Coming from a family with a long tradition in martial arts, Grandmaster Nam Anh was introduced to the Shaolin martial way by his grandfather from an early age.

In 1959, he began the study of Wu Tang under the supervision of Grandmaster Kwan Say Ming.

Following a selective admission as a member of the Ching Woo International Martial Arts Association, a combination of circumstances led him to meet the Grand Taoist Chuong Tchong Fu. This coincidence led him to follow an intensive Wu Tang training in a pagoda located in the Vung Tau Mountains from 1967 to 1969.

From 1969 to 1975, he studied Wing Chun.

As a disciple of Master Ho Hai Long (Nguyen Duy Hai of his real name), who himself inherited the teachings of Grandmaster Nguyen Te Cong. It was also around this time that Mr. Nam Anh and Mr. Ho Hai Long founded the Chan-Chi-Tao School, which means the path of meditation.

Later, a karmic hazard introduced him to the Grandmaster Hang Van Giai at Chi-Hoa Concentration Camp.

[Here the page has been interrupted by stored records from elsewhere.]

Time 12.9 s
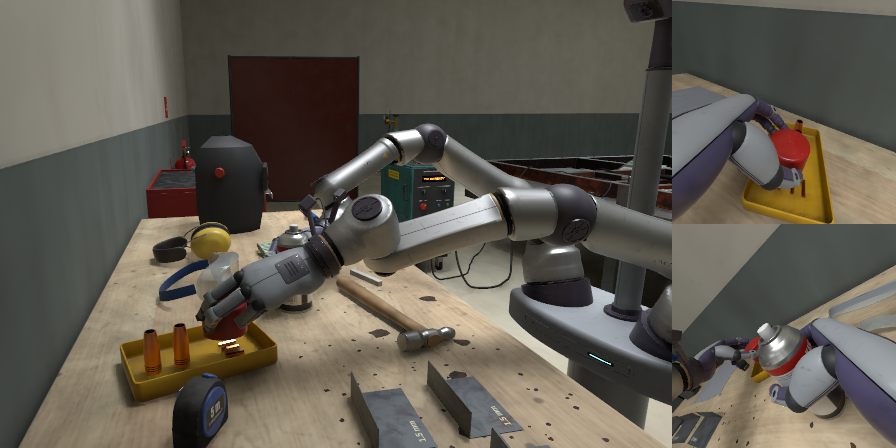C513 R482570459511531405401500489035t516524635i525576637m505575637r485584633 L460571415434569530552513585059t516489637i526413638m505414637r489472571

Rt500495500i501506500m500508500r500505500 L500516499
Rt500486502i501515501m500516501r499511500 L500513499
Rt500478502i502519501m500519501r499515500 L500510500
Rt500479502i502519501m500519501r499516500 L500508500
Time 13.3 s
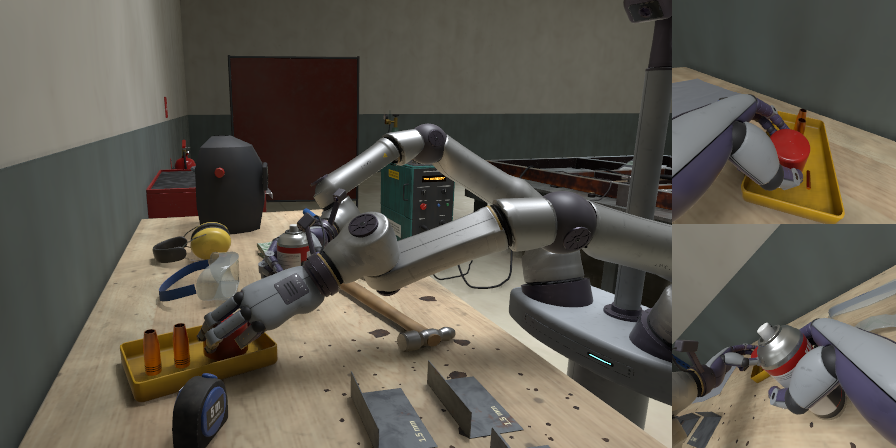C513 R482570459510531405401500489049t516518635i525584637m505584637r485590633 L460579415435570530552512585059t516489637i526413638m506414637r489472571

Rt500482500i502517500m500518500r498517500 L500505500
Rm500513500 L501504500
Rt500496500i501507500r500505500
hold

Linked by the same destiny, the two political prisoners quickly became good companions. In difficult times, he was introduced to the esoteric sciences of geomancy, physiognomy and the divinatory arts between 1975 and 1977. Following his release, thankfully to the recommendation of Hang Van Giai, he was accepted as an intimate disciple of Grandmaster Nguyen Minh’s in order to improve his knowledge of Wing Chun from 1977 to 1983. Subsequently, Grandmaster Nam Anh was awarded the rank of red belt ninth degree and was chosen by the delegation of the Diamond Temple as the Grandmaster of the sixth generation of the Shaolin Wing Chun Orthodox School in Vietnam. His selection was notably attributed to his knowledge and his close ties with modern society. Meanwhile, in 1978, he met Liu Ping, a Tchuong Tchuong confrere Chung Fu, who took him under his wing as a trusted disciple and became his spiritual guide.

Exceptionally, in 1979, he led the study of Pak Mei Orthodox in Vietnam.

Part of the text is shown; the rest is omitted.